Though the entertainment industry has made progress, many people still think that children should be sheltered from exposure to LGBTQ experiences. In fact, even the most progressive people have very strong opinions about what kind of representation kids should be exposed to.

“In old Disney movies, there is really explicit heterosexuality of kissing and handholding, and that’s considered normal, but as soon as someone comes out as gay, it’s not,” Vaccaro said. “I would like to see this become a transformative moment for children’s television.”

However, more representation for LGBTQ people does not necessarily result in accurate representation. In fact, while most TV shows from the past 10 years have at least one gay character, they are often riddled with stereotypes and misconceptions.

“I think that sometimes characters who are gay men can be very stereotypical and used as a prop or a joke,” said Vaccaro. “This can be very problematic and actually very detrimental to the LGBTQ community.”

In addition to stereotypes, the current representation mainly focuses on the most “fundamental” or “well-known” members of the LGBTQ community.

“Right now the majority of representation is centered around gays and lesbians,” said freshman Ellie Guiliani. “There are a lot more letters to LGBTQIA+ than that. There is also a racial aspect to it.
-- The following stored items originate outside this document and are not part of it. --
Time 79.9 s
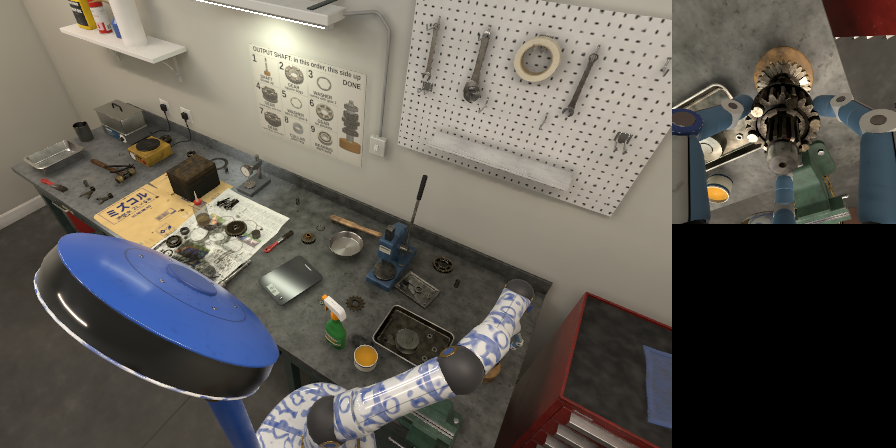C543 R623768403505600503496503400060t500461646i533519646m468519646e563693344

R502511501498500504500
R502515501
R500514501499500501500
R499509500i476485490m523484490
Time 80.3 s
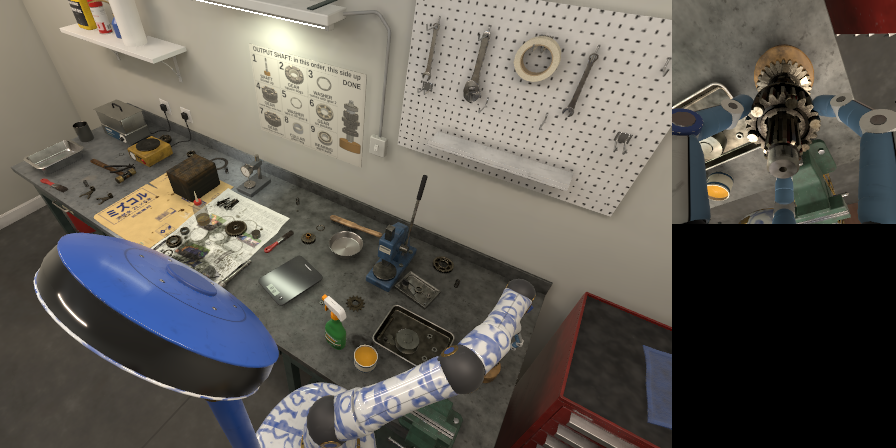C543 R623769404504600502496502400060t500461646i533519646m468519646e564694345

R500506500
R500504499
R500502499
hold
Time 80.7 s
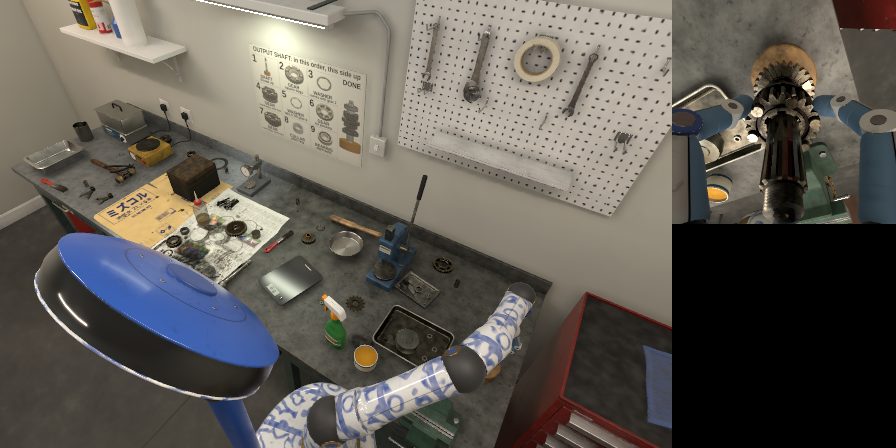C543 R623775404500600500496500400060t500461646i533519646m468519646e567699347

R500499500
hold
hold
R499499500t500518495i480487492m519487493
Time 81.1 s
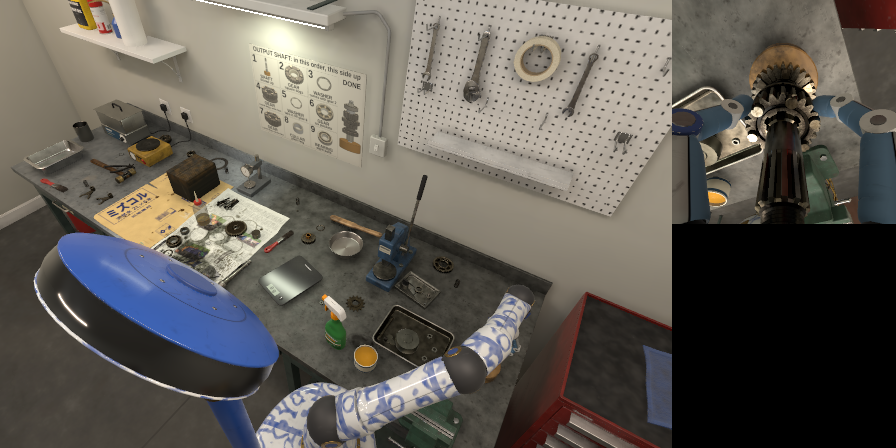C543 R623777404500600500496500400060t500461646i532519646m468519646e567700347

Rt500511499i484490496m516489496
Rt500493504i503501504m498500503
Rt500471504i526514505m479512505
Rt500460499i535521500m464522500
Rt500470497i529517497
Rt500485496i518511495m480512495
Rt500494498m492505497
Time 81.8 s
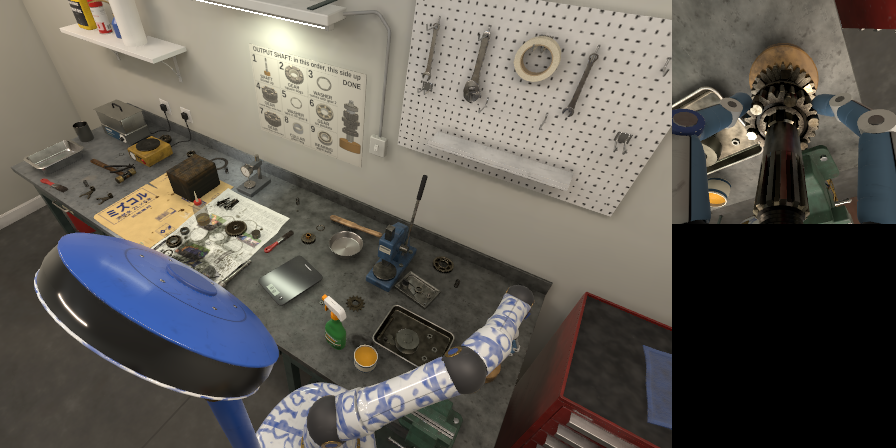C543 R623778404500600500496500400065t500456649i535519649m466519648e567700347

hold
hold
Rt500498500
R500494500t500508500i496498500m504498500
Hollywood focuses on the experiences of white LGBTQ members, and has yet to really dive into how different the experiences of LGBTQ people of color are.”

As the collective culture raises its standards in everything from the Me Too movement to Black Lives Matter to LGBTQ representation, we will start to look past the media’s stereotypes and find the truth in all identities.

According to Vaccaro, recent shows like “Queer Eye” and “Sex Education” are truly progressive in that they depict the exploration of sexuality and focus on human development and relationships in a natural and positive way.

“I think that creators of that kind of content are finally starting to understand how to gracefully make their shows diverse,” Vaccaro said.

While the entertainment industry has made great strides for representing a diverse array of identities, there is no doubt that LGBTQ community members of all ages are still waiting for more representative media to – for lack of a better phrase – come out.